不過仔細想想,她也不是要害他,只是想知道她自己的信息,這有什么不對的。
“昭容,你……”顧川更驚,不由環視了一下周圍。
這個動作讓紀青盈更是額上滴汗,難不成她現在是要吃唐僧的妖精了咩?少年明明是你在重華殿一口一個青姐的!到底失去記憶的人是誰啊!
“想當初陪人家看月亮的時候叫人家青姐姐,現在時移世易了,就只知道叫紀昭容了么?”紀青盈也是豁出去了,想想那幾個不用也是浪費的存檔,就忍著惡心、冒著風險說出口了。畢竟萬一對方要是一臉懵逼的表示從無此事,那人生就很尷尬了……
氣氛凝固了一秒。
又一秒。
再一秒。
紀青盈在顧川的滿臉震驚之下終于堅持不住了,手指碰到存檔珠子要用力還沒用力的那一刻,便見兩行眼淚從顧川的臉上滑落。
“青姐,我就知道你還是記得我的!”顧川咬著唇,低低飲泣。
紀青盈看著他純情的少年模樣,內心立刻滿了罪惡感,同時多少也有點自愧不如,她在太子面前怎么就哭不出這樣的梨花帶雨,每次被抓包都是各種尷尬,連“對方不想向你說話并向你扔出一個德海公公”的表情都被發現了!
“小川。”紀青盈想想小苜蓿和兩個綠還在外頭服侍,說不定等下就送茶送水進來了,雖然一定會讀檔也不怕什么懷疑之類,但打斷了顧川就不值得了,“我對以前的事情能記住的實在太少了,你能給我說說么?”
“青姐,你連我們小時候偷偷爬樹看月亮的事情都記得,到底還有什么不記得?”
小時候?紀青盈眉頭微揚:“就是小時候的事情不記得了,比如我是哪里人,父母是誰……”
“青姐,你——”顧川的臉色忽然又鄭重起來,“你果然是不記得了。

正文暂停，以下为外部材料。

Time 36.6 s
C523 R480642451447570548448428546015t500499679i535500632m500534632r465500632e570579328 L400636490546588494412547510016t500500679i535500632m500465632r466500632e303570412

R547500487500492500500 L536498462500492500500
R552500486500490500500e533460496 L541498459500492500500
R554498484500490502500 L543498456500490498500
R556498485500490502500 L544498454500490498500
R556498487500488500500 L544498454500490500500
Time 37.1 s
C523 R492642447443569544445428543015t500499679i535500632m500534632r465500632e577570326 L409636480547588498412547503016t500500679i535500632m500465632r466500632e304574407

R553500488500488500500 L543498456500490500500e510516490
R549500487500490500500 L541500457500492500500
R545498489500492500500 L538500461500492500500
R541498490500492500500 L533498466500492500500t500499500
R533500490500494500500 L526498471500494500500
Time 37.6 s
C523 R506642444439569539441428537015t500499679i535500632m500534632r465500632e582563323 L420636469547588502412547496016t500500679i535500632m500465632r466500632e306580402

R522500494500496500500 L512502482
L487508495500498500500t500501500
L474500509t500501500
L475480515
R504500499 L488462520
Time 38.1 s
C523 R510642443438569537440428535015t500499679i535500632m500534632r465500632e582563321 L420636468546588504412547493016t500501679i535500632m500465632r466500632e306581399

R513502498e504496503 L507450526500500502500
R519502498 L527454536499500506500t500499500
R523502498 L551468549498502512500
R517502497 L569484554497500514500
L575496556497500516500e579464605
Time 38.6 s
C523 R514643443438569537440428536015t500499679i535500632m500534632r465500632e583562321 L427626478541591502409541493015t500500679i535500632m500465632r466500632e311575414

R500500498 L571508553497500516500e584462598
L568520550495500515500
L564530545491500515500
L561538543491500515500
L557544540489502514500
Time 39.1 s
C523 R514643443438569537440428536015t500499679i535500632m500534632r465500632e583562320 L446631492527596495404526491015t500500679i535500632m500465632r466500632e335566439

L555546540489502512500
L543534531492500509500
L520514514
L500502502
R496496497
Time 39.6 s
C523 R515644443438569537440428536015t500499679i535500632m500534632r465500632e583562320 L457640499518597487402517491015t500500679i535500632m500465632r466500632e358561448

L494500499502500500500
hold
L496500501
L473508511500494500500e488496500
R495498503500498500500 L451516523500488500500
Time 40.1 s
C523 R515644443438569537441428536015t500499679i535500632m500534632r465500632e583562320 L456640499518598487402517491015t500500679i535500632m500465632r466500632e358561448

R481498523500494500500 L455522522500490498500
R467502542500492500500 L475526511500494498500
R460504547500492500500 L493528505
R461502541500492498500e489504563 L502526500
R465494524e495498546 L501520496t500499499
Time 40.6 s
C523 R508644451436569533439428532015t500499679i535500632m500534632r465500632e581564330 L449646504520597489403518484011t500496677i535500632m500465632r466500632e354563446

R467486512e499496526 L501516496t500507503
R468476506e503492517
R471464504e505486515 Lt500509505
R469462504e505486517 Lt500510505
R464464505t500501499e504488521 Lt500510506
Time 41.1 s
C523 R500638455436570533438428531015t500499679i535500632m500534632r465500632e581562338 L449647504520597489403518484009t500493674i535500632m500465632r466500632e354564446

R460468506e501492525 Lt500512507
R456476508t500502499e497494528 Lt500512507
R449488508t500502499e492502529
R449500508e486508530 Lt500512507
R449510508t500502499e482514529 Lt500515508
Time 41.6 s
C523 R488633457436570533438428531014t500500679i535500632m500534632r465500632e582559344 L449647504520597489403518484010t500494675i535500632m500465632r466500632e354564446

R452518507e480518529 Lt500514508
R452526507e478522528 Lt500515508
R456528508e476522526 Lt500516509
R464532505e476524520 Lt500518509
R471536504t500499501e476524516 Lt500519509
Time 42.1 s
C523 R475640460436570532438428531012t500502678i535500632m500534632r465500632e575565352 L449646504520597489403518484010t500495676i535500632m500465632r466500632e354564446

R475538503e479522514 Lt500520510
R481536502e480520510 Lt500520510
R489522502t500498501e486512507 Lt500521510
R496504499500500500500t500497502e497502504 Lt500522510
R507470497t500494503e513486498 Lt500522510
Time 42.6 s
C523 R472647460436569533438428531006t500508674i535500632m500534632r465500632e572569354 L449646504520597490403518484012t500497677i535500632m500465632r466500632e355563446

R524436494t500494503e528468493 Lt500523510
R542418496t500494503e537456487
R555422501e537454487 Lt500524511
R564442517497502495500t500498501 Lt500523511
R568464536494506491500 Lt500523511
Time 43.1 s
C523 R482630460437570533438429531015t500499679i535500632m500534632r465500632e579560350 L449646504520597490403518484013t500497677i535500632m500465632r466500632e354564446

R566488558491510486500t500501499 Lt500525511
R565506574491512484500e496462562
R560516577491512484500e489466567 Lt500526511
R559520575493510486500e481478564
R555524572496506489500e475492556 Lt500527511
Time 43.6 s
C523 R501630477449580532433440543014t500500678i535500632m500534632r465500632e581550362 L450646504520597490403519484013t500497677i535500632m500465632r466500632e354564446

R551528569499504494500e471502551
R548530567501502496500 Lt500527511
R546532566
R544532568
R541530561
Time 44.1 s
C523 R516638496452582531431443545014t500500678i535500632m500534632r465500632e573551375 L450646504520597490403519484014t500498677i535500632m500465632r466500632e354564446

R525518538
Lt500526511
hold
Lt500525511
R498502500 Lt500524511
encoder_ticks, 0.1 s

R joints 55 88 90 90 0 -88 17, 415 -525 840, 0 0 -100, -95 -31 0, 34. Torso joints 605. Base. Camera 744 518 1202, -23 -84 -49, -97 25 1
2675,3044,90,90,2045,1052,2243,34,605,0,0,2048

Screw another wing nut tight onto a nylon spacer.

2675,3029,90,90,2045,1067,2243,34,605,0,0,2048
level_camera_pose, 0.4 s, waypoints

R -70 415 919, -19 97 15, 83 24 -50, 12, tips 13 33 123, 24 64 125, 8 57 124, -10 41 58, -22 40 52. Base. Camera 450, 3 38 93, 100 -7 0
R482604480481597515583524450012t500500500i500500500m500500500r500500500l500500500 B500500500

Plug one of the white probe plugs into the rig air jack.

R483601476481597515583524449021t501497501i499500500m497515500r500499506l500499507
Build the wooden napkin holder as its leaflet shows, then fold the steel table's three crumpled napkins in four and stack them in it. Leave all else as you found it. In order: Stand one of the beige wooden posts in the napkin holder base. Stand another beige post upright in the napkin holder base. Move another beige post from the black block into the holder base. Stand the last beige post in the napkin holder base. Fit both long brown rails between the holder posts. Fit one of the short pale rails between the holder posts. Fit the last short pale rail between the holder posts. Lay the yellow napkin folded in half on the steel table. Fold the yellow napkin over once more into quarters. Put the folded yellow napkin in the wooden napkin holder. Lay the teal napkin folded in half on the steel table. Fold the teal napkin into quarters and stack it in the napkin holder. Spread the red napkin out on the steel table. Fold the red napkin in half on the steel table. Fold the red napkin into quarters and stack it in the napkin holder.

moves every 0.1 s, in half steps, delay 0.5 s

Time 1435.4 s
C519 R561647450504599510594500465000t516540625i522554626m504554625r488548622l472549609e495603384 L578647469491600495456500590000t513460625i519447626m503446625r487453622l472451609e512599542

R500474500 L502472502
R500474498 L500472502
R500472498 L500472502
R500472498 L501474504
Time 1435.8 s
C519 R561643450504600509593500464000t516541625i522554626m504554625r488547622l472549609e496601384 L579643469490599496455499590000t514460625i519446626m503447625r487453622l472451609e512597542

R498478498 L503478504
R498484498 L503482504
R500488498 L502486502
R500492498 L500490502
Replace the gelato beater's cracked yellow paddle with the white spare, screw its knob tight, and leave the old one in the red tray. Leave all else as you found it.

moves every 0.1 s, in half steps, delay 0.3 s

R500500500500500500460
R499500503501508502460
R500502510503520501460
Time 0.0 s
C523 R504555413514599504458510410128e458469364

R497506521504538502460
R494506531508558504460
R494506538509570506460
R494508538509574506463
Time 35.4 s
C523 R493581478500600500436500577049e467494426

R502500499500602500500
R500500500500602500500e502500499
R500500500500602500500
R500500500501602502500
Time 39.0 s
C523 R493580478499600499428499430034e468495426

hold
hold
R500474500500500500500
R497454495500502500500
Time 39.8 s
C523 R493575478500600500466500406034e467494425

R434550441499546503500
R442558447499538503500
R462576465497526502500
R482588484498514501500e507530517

”
紀青盈皺眉道:“這是什么意思?”
顧川迅速地抹了一把臉上的淚,后退了一步:“昭容,奴婢還是告退了。”
“小川,那羅大人——”紀青盈趕緊又補了一句。
顧川不由重復了一次:“羅大人?”
這時外頭綠蘿的聲音響起:“昭容,玉韶宮蘭芝姑姑求見。”
顧川再度一禮,躬身退出。
紀青盈氣結,感覺自己好像差一步就摸到了多一些的真相,就這么讓他走了?
不行!——喀嚓,天旋地轉。
“奴婢見過紀昭容。”清秀的顧川還是帶了江州的書本上門。
紀青盈想想這也是九兩銀子的存檔,真是肉疼,清了清嗓子才開口:“小川,免禮。”
這一句小川還是很有效果的,顧川登時身子便是微微一震:“昭容,您……”
紀青盈拿著之前翻過的那本江州記事,做出一副哀怨悠悠的神情:“小川你可聽說了我傷到頭的事情?”
“聽說了。”顧川望向紀青盈,溫柔目光中滿是擔心,“露珠姑姑說您傷到了頭腦,可能還是內有淤血,才會好些舊事都不記得了。”
紀青盈垂目道:“宮里步步皆難,人人都唯恐自己少張了一雙耳朵一雙眼睛,我卻連自己原本該記得的事情都沒了。”
“您也不要太著急了,好好調養身子才是。”顧川柔聲道,“露珠姑姑說了,您是能慢慢恢復的。”上前一步,將那兩冊江州的書雙手奉給紀青盈,“您多看看江州的書,或許……有些幫助。”
“小川,我家的事情……”紀青盈趁著顧川離自己比較近,便低聲又探問了一句。
顧川又是一震,同樣壓低了聲音:“昭容,隔墻有耳。”以目光示意微微搖頭。
“不妨。”紀青盈一把直接拉住顧川的手腕,“我總是有些隱約約的印象,仿佛怕的很卻想不清楚,你與我大略說說好不好?不然我如何能安心在這宮里活下去!”